We could operate the world on 100% renewable energy and still be losing our living and social systems. There would still be poverty, hunger, injustice, income disparities, exploitation, disempowerment of women, and a lack of human rights. Rather than seeing these issues as ancillary, they are core.
It makes sense that efforts to reverse global warming have been heavily focused on carbon, fossil fuels, industry, cars, and methane. After all, fossil fuels cause 80% of greenhouse gas emissions annually. It also makes sense that carbon credit marketplaces developed as a way to incentivize corporations and governments to reduce emissions. This includes the purchase of offsets, which aim to neutralize an individual’s or a company’s carbon footprint. However, offsets have not lived up to their promise and their impacts have fallen unfairly on developing nations and the poor in the Global South. Offsets are being used by corporations as a way to achieve ambitious ‘net zero’ emissions goals sometime in the future. But as we describe in Regeneration, offsetting a loss is not a gain. Real emissions reductions are required right now.
That being said, the transfer of capital to people around the world using carbon as a metric was an innovative concept. Could there be other metrics that define regeneration? Many groups are seeking the metrics that can be used to pay for the regeneration of oceans, pollinators, rivers, lakes, fisheries, biodiversity, and more. What is the measurable unit for restoring an ecosystem, whether it be on land or sea? If beneficial impacts could be identified, measured, and verified, there is no doubt that money would go to them.
Why not go further? It is long known that when women have agency, things improve down the line for health, education, reproductive choices, income, innovation, agriculture, and food. What if there was a metric to restore social systems, gender inequality, and women’s rights? Jeannette Gurung set out to do just that. As executive director of WOCAN (Women Organizing for Change in Agriculture and Natural Resource Management) she created the W + Standard, a fungible market unit for the advancement of women. W+ Standard maps out six vital areas: time, income, education and knowledge, leadership, food security and health. These areas of focus were co-created with rural women from Nepal and Kenya and recognize that regeneration cannot happen in silos.
The metric measured by W + Standard is a minimum ten percent improvement in a woman’s life. The assessment employs third party audits based on a standardized methodology. The certification is verified after a specific initiative or project is completed. Several initiatives began in 2010 and are committed to run for thirty years, representing long-term partnerships. One example is the Kasigau Corridor Community Ranches project in Kenya, which aspires to include all women in the area (nearly 50,000) as beneficiaries. The benefits would not only be direct income from the W+ Standard program, but also improved access to healthcare and family planning services, to water, and agri-business support and education.
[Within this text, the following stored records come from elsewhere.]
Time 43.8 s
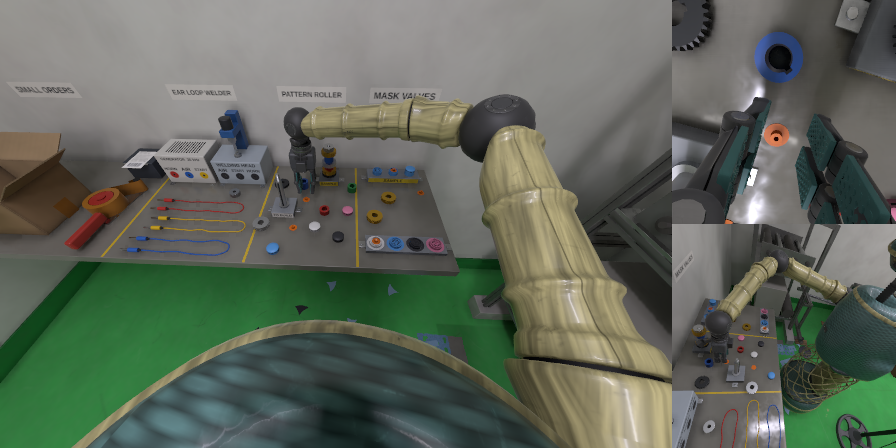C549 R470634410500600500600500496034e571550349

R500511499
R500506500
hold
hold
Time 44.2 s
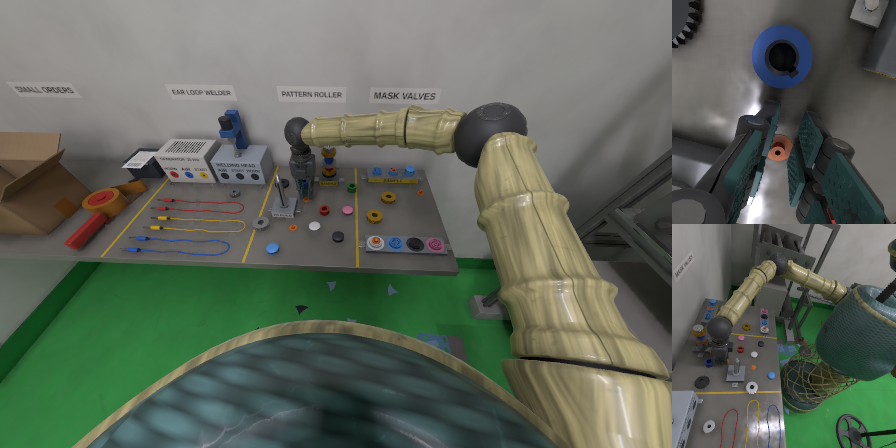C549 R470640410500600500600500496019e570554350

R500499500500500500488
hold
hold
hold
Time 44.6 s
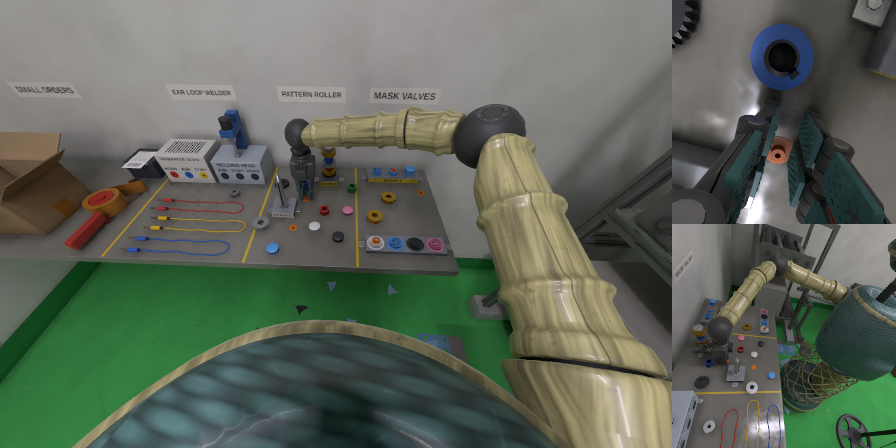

The quantifiable improvement in a woman’s life can be called an onset. The difference between a carbon offset and a woman-led onset is that the onset purchaser is acquiring the credit for an improvement that has already been accomplished. To expand and meet market demand, Rachel Vestergaard built Empower.Co, which connects the W + Standard to mission-aligned buyers throughout the world. Vestergaard sells these “empowerment units” to foundations, companies and other buyers and directs funds back to the women at the local level, who then determine how to spend the money. Women are not the investment but the investors, and that’s a powerful distinction. Women-led onsets reinforce that women are co-pilots in this model. Not surprisingly, the funds are spent primarily on climate resilience and adaptation initiatives.
Policy may come from the top, and substantive initiatives from governments are sorely needed, but real change comes from the ground. W + Standard has its feet solidly on the ground.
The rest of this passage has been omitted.